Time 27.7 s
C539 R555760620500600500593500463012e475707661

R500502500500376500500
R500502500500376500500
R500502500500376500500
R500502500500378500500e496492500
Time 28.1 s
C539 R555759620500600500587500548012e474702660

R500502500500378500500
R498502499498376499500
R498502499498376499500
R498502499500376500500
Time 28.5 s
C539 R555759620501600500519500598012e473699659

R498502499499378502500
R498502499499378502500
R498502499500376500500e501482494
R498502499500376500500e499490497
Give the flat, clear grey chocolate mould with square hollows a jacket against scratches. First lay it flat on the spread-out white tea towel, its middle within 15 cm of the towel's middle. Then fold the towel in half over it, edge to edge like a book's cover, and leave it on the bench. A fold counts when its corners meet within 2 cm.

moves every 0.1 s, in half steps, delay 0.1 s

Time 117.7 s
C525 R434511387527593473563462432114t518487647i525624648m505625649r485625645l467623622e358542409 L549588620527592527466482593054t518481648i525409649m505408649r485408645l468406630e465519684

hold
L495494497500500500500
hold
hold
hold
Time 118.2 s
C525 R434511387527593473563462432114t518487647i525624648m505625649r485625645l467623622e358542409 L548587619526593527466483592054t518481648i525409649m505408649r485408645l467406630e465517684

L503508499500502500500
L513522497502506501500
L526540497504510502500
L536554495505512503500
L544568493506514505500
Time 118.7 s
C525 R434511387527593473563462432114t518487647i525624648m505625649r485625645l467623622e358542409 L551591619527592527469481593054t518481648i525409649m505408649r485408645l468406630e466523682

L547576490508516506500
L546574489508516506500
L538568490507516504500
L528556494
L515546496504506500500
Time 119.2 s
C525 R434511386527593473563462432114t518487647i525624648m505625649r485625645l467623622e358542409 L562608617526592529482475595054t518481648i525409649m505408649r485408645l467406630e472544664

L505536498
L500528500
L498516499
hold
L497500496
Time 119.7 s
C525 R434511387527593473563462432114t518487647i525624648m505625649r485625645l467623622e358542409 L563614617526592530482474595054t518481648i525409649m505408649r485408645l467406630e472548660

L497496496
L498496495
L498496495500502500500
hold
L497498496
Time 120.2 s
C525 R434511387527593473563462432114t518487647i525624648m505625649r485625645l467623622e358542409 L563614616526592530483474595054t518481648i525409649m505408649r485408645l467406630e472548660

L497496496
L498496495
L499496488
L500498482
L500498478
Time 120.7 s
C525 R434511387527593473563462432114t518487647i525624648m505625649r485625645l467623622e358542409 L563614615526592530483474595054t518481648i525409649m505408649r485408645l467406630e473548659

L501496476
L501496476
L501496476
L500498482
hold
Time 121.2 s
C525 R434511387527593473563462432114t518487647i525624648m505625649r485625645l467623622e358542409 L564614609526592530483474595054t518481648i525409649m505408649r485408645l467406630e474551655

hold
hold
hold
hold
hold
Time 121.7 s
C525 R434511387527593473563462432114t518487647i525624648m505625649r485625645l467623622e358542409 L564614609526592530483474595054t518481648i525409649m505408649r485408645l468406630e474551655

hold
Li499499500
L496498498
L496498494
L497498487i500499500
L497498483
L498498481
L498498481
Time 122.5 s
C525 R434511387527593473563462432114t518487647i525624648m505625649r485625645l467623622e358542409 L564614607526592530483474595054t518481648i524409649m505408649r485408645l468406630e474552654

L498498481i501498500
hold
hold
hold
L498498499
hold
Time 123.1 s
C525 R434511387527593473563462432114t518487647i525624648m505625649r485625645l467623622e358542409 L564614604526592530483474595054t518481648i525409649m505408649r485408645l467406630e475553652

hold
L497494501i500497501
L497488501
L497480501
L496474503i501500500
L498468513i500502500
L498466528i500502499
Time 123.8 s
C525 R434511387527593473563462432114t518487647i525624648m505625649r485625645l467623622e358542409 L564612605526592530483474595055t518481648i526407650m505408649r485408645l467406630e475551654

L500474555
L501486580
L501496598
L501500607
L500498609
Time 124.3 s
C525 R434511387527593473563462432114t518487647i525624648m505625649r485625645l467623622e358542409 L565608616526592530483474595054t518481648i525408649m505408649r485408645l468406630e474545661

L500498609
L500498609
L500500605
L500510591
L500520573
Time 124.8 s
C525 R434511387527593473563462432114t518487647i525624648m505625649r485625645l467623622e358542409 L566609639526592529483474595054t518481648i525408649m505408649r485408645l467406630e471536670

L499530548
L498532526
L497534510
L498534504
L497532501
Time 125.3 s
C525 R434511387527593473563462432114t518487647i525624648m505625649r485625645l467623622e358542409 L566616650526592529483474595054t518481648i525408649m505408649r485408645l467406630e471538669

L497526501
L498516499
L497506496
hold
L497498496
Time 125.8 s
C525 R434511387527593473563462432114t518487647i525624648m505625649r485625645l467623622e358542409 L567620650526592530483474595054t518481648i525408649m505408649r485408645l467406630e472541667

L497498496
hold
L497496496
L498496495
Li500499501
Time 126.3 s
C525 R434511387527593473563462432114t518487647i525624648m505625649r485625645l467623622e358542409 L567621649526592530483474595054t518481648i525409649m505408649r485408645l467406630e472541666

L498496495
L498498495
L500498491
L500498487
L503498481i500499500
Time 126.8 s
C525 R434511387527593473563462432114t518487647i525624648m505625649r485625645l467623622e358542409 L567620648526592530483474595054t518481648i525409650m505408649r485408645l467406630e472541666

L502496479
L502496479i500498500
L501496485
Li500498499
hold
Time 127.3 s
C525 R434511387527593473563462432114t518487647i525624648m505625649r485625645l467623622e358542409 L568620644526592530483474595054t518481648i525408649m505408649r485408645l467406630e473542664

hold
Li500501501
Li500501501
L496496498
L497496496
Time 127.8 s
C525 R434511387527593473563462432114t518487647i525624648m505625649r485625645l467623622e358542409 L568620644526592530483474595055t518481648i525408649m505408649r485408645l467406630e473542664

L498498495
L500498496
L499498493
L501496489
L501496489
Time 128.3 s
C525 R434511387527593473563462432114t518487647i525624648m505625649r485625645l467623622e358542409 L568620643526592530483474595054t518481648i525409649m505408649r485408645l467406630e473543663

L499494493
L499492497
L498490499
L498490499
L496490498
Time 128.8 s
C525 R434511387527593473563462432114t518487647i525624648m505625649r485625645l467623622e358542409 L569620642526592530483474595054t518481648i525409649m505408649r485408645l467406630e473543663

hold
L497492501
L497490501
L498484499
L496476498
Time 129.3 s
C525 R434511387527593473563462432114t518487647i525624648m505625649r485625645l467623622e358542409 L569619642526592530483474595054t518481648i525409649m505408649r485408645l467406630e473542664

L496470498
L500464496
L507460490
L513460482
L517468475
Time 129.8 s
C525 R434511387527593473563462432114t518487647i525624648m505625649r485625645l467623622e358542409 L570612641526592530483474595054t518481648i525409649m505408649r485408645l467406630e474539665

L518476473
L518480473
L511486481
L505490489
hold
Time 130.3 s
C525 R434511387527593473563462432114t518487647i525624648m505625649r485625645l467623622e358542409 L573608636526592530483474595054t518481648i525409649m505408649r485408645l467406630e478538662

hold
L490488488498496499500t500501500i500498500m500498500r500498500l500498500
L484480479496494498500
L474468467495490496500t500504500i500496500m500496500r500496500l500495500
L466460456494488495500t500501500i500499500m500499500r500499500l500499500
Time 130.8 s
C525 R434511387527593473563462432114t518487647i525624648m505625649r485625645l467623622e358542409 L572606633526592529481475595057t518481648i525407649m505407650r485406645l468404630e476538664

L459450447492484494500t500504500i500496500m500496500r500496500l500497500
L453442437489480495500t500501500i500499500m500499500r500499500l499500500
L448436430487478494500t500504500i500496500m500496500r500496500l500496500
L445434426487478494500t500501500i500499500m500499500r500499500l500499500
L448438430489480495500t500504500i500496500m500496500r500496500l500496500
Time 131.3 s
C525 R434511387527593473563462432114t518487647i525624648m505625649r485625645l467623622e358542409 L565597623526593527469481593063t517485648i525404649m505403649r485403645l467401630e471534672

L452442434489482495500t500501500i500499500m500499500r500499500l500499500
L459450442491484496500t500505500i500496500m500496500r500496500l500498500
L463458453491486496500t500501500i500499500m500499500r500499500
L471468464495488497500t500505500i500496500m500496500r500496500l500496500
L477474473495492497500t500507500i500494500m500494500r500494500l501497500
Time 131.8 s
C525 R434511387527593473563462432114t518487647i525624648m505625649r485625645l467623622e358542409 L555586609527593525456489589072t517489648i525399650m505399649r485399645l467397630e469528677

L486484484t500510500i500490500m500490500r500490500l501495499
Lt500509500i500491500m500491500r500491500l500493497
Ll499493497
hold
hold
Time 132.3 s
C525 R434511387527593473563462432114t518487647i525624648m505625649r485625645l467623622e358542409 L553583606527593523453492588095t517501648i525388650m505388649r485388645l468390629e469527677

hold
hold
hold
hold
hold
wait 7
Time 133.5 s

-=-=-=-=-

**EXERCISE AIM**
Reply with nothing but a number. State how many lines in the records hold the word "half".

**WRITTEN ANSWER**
2